IP:220.* * *
Is it possible for a foreigner to understand British humour?
In my opinion, there are a surprising number of similarities between British and Chinese humour. British humour is notoriously known for its dryness, suffused with irony and sarcasm to the extent of bordering on offensive. It teaches you to not to take yourself too seriously. To put it brashly, it loves to ‘take the piss’: out of oneself, of the people you like and of the ones you don’t. This is perhaps best represented by the once popular comic TV series Little Britain, a show that survived on crude, exaggerated parodies of your supposedly everyday Brit, poking fun at the working classes (the ‘Chavs’) and the obese. It traded on its British audience’s sense of self-deprecation. The Britishness of the humour may be reflected in the failure of the spin off of the show, Little Britain USA, to entertain an American audience, who are perhaps too used to the fluffiness of shows such as Friends to find humour in endless crude jokes about homosexuality, fatness and other sensitive topics.
依我之见，腐国和大中华的幽默还真是惊人地相似。众所周知，英式幽默的特点就是平淡无奇，却又偏偏要尽挖苦讽刺之能事，简直有了冒犯的意味。笑话看多了，你就懂了：别太把自己当回事。话糙理不糙地讲，英式幽默能把所有人祖宗八辈地挖苦一遍：挖苦自己，挖苦喜欢的、不喜欢的三教九流。这一特质在红极一时的电视喜剧《小不列颠》（Little Britain）中展现地淋漓尽致，剧中的大量桥段靠着粗暴夸张的模仿，挖苦着不列颠的芸芸众生，嘲笑着中产阶级（“小混混”）和肥胖人士。也是抓准了英国观众的自嘲精神。如此英国特色到了美国佬那可没人买账，《小不列颠》的姊妹篇《小不列颠大美利坚》（Little Britain USA）就没能娱乐到美国人民，这些人可是看惯了《老友记》（Friends）里烂俗的段子，管他是拿同性恋、大胖墩还是其他敏感话题开涮呢！

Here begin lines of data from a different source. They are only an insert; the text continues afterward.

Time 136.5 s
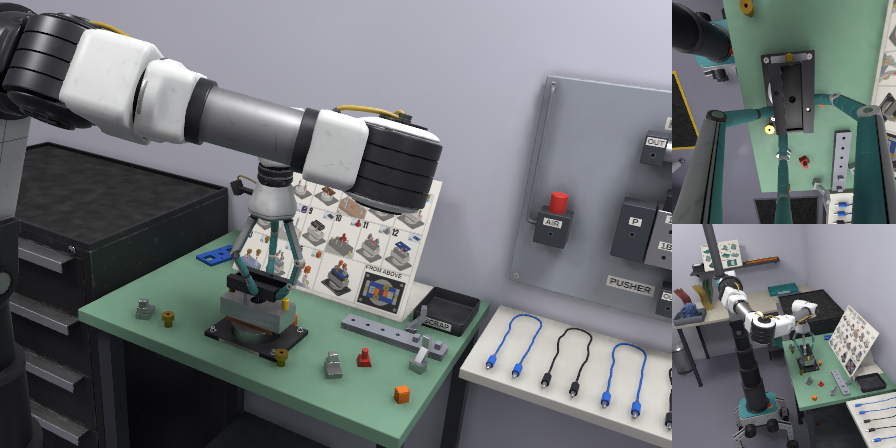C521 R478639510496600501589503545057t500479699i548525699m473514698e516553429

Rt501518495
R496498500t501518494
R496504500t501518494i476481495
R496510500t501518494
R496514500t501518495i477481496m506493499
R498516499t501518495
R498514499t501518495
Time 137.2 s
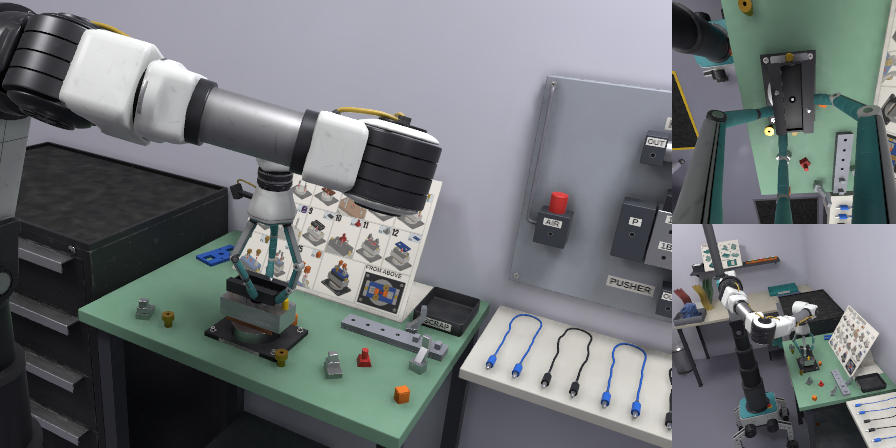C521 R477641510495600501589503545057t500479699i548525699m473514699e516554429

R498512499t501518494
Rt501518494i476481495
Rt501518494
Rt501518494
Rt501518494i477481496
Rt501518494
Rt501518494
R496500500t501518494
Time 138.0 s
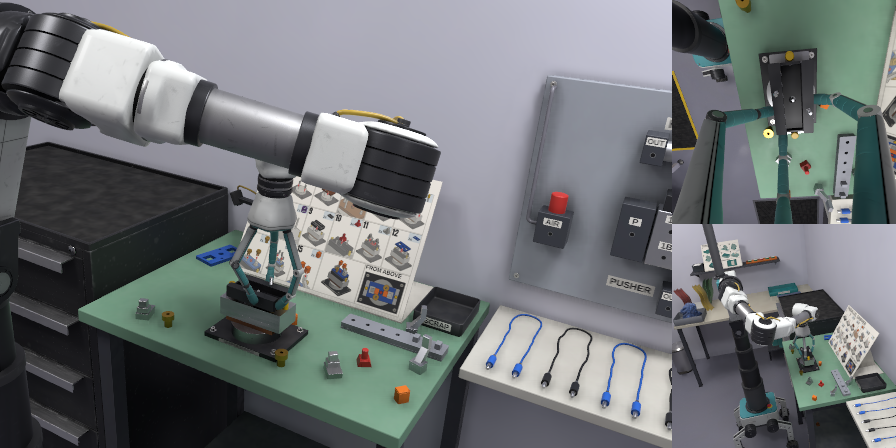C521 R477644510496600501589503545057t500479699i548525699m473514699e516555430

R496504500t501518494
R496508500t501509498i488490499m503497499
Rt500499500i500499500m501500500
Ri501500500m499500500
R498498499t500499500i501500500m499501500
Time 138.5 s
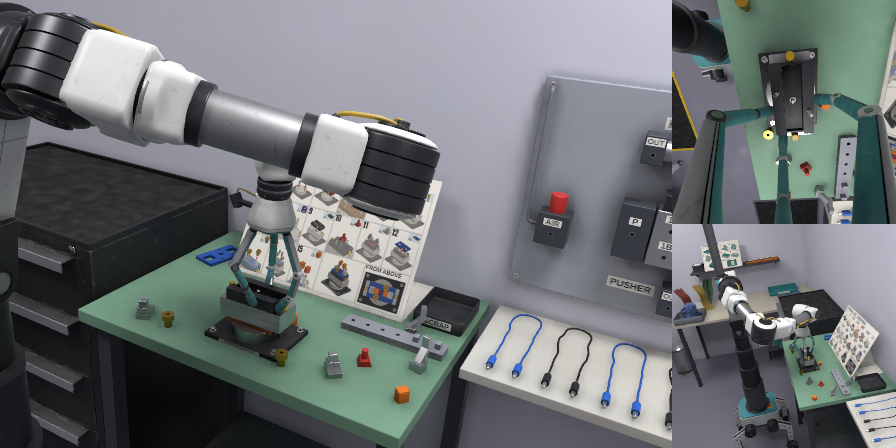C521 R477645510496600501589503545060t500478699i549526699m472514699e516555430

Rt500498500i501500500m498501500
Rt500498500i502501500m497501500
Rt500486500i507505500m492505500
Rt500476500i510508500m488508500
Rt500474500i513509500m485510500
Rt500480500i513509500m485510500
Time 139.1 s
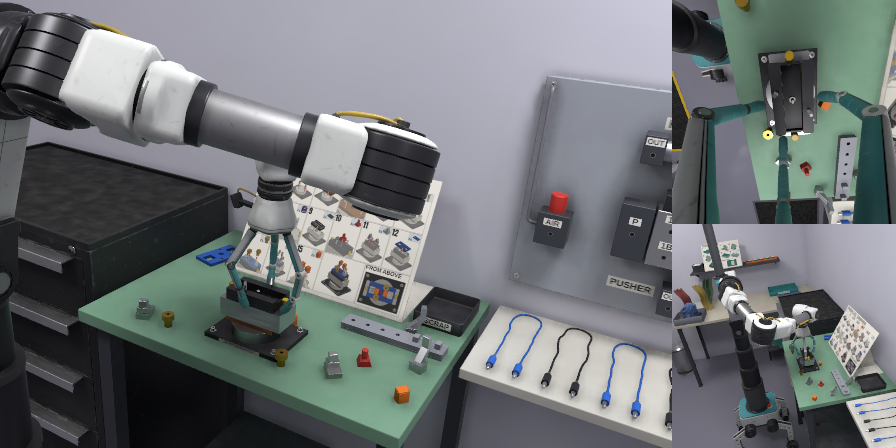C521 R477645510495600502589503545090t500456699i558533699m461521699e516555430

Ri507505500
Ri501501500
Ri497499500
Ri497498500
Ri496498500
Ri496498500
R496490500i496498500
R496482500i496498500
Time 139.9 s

The art of self-deprecation
While some topics may still be too taboo to joke about due to the ‘face saving’ culture in China, self-mockery, known as ‘Zi Hei’, is also becoming a more popular form of humour. This can be seen by the roaring and mostly favourable response to actor DengChao’s Weibo posts, filled with photos and clips of himself in drag and all sorts of weird and wonderful costumes and makeup. Rather, it is those who take themselves too seriously or think too highly of themselves that often end up as the butt of jokes in both British and Chinese cultures: think politicians in the UK, the and nouveau riche or ‘second generations’ in China (stemming off the ‘My father is Li Gang jokes’).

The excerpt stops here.